Wednesday, June 13, 2018

Did You See That?

So TigerBlog Jr. was right at the finish line for a Triple Crown winner.

That's somewhat historical, no?

It's led TigerBlog to a question for all of you out there. What's the most famous athletic event you've ever seen live?

One of the beauties of sports is that you never know when you're going to see an epic event. Pick any random night of the Major League Baseball season. If you have tickets to a game, you're not likely to see something that nobody will ever forget - but there is that chance.

Maybe you'll see a no-hitter. Maybe someone will make the greatest catch of all time. Maybe someone will hit four home runs.

Maybe you'll see a disallowed home run because of a rules technicality that results in having one of the greatest players ever completely lose his mind, leading to a protest, an overturned on-field decision and a whole lot of bizarre stuff. That would be the famous George Brett "Pine Tar" game.

That was back on July 24, 1983. TigerBlog, who was only in the old Yankee Stadium a handful of times in his life (and has never been in the new one, though he figures he will be when Princeton plays football there against Dartmouth in 2019).

He was there for the Pine Tar game.

Don't remember it? Watch THIS video.

George Brett, by the way, is one of TigerBlog's all-time favorite baseball players, largely because he spent his career doing things like he did that day to those damn Yankees. Brett was a first-ballot Hall-of-Famer with 3,154 career hits, and he's the only player to win a batting title in three different decades. He also hit .390 in 1980, for the best batting average a player has had since Ted Williams hit .406 in 1941.

That day in 1983 was the only time TigerBlog ever saw Brett play live. He went to Shea Stadium once to see another of his all-time favorites, Greg Maddux of the Braves, pitch against the Mets, and Maddux barely made it out of the fourth inning or so on a rare day when he got shelled.

Like TB said, you never know when you're going to see history.

Then again, sometimes you do - like going to the Belmont Stakes when a horse has already won the Kentucky Derby and the Preakness. For TigerBlog, the Belmont Stakes is like Game 7, if a horse has already won the first two races, and like a Game 7 that is still played anyway if one horse has not won the first two.

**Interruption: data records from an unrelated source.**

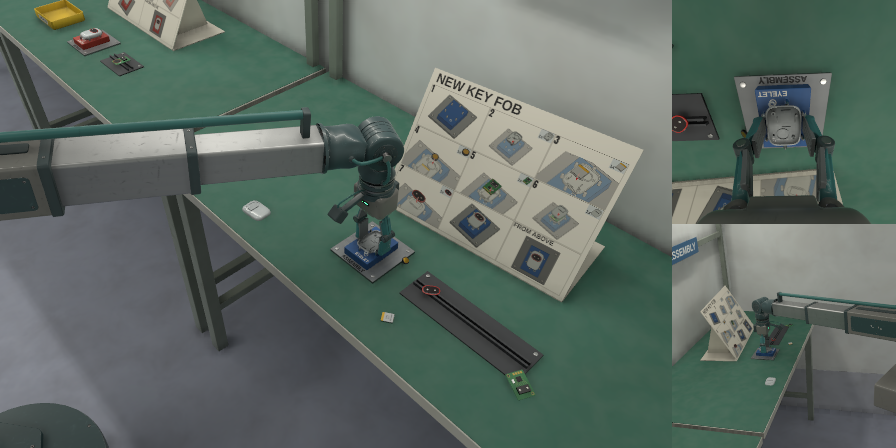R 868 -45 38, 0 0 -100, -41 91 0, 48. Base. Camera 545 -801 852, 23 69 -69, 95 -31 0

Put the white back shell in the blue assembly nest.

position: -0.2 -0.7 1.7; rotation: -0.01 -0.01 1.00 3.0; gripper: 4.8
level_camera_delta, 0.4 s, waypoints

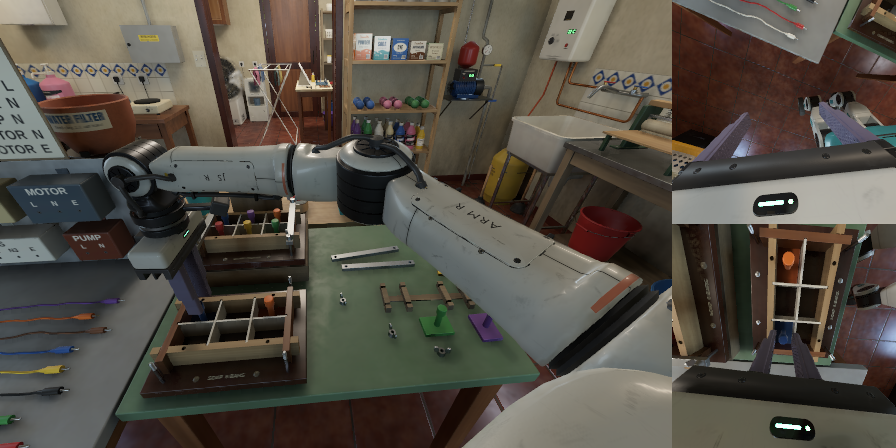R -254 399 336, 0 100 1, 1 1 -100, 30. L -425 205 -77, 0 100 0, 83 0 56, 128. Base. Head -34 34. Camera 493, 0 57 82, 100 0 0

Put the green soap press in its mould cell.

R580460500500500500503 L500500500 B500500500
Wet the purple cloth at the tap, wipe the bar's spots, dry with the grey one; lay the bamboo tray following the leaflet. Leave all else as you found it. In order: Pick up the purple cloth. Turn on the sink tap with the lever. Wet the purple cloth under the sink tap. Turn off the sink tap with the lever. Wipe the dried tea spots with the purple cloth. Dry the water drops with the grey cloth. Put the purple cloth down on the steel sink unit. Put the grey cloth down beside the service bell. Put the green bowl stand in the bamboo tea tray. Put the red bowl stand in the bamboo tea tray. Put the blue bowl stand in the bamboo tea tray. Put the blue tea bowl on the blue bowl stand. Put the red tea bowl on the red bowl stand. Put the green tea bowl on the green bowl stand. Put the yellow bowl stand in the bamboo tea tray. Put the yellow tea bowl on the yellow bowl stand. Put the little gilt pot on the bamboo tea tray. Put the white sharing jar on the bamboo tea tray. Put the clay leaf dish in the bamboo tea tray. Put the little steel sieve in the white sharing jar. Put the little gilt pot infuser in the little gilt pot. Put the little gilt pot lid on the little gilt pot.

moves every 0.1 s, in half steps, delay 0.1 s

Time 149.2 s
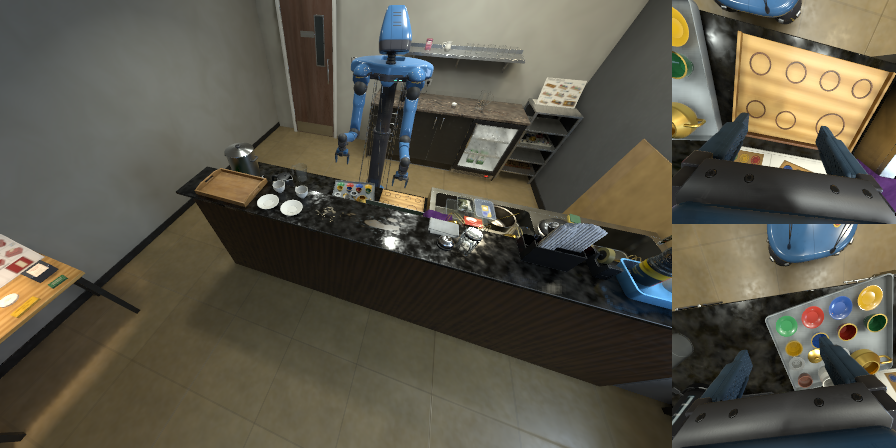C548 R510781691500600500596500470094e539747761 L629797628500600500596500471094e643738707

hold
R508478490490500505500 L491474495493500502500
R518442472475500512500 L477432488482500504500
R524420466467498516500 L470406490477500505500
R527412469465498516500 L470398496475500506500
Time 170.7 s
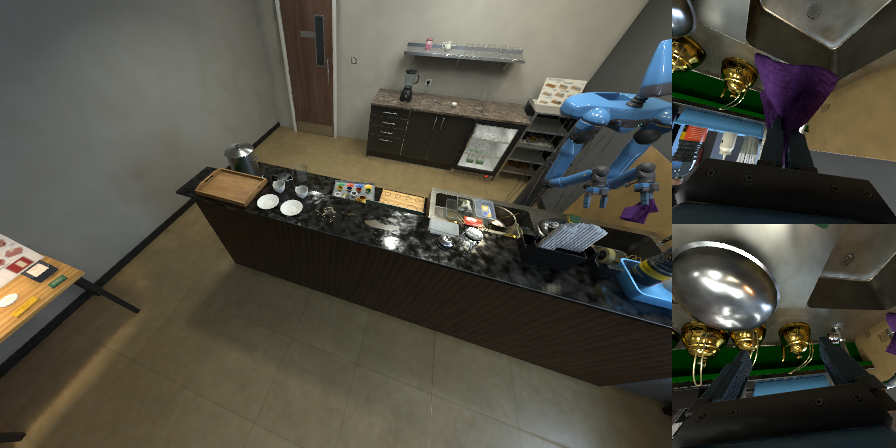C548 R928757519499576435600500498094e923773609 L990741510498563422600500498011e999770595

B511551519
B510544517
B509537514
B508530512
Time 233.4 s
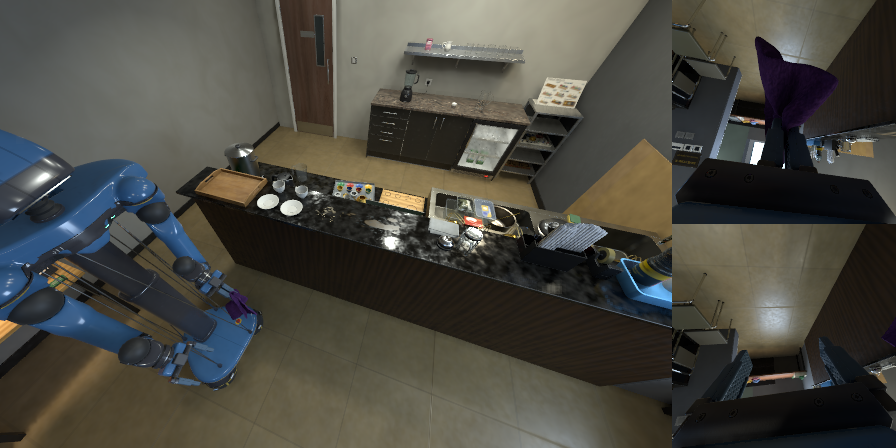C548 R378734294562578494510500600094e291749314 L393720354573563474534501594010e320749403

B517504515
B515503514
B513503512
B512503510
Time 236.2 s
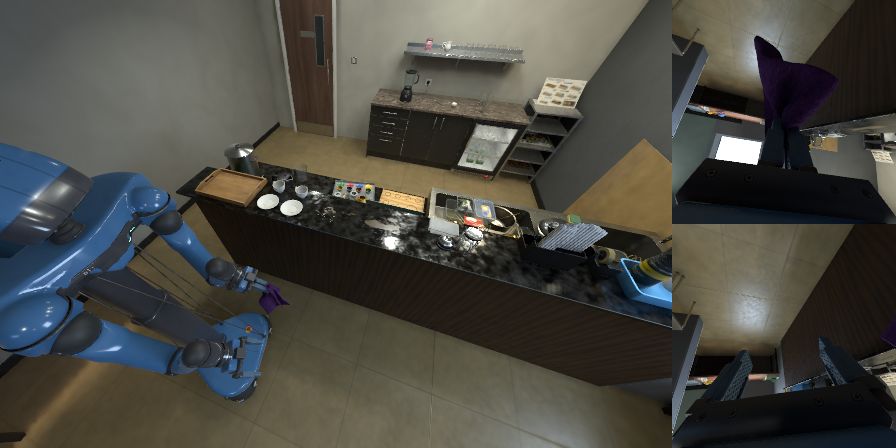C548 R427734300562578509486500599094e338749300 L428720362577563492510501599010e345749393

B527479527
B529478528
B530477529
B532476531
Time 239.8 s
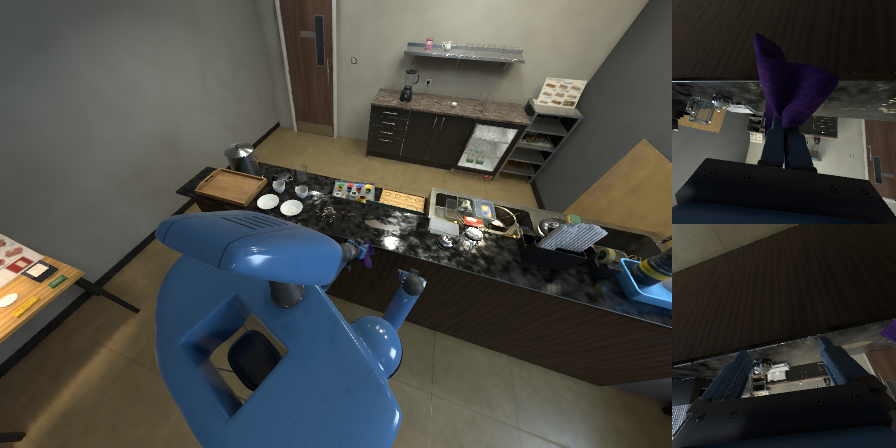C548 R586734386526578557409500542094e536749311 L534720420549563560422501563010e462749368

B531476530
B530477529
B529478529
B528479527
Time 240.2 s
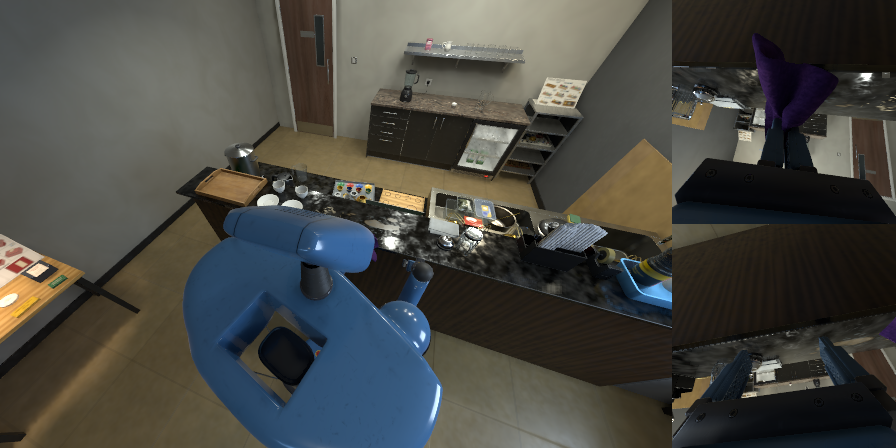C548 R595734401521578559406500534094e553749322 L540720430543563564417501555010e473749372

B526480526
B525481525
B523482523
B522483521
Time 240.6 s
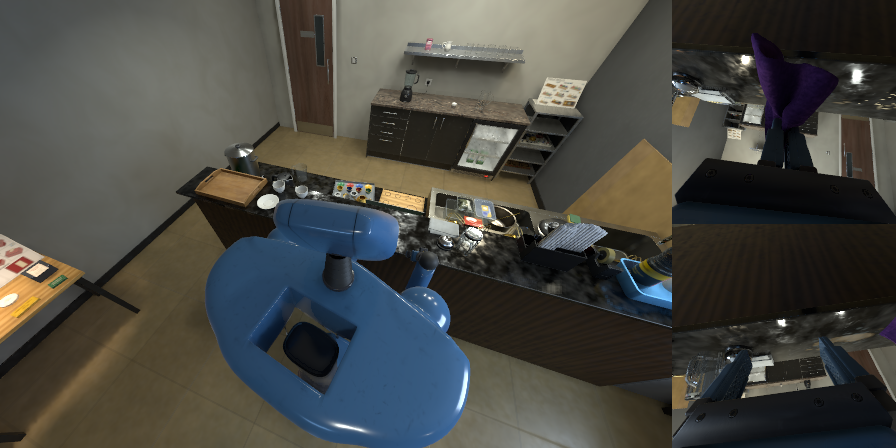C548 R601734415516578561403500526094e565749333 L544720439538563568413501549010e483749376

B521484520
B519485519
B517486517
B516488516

TigerBlog has never been to a Game 7 live. He's been to, he believes, one NBA playoff game (1973 Eastern Conference final Game 4 as the Knicks beat the Celtics 117-110 in two OTs), no NFL playoff games and no NHL playoff games. He was there for the 1983 World Series between the Phillies and Orioles.

By the way the Orioles won that series in five games. None of those five games ran more than 2:50 and only one ran more than 2:35. The deciding game, a 5-0 Baltimore win, was played in 2:21.

TigerBlog will guess, sight unseen, that Game 5 of the 2018 World Series is in the fifth or sixth inning at the 2:21 mark.

So what is the most famous game you've ever been to? Certainly there have to be some of them.

How about Princeton games?

TigerBlog has certainly been to more than his share of famous ones. What would he have liked to have gone to that he missed?

Depends if you're talking time machine or missed it by a few years.

If you're talking time machine, then he'd probably like to have seen all of the following:

* Hobey Baker - can you imagine what a Princeton football game in, oh, 1913 looked like?
* Dick Kazmaier
* Bill Bradley at Dillon Gym
* a game in sold-out Palmer Stadium when there were horses parked outside
* the first football game back in 1869 (to see what people made of it)

If you're talking about just missed it, then he would have liked to have seen the earliest days of women's athletics here. His own memories go back to the late 1980s, when things had already evolved pretty far. He would have loved to see what they were like 10-15 years earlier, when women's teams were definitely second fiddle to the men, and how the women's athletes, coaches and administrators had to do things to earn that equality that the current generation would never dream of having to do.

Oh, and he would have loved to have seen the 1981 Princeton-Yale football game.